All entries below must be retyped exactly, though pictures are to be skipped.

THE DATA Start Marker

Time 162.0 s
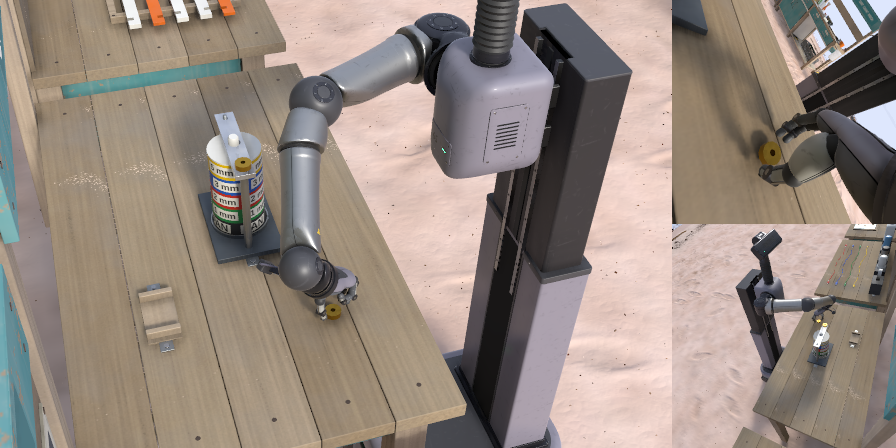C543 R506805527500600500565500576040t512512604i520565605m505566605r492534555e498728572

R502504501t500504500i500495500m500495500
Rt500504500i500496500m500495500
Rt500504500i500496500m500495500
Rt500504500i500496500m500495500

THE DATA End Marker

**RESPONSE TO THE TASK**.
Time 162.0 s
C543 R506805527500600500565500576040t512512604i520565605m505566605r492534555e498728572

R502504501t500504500i500495500m500495500
Rt500504500i500496500m500495500
Rt500504500i500496500m500495500
Rt500504500i500496500m500495500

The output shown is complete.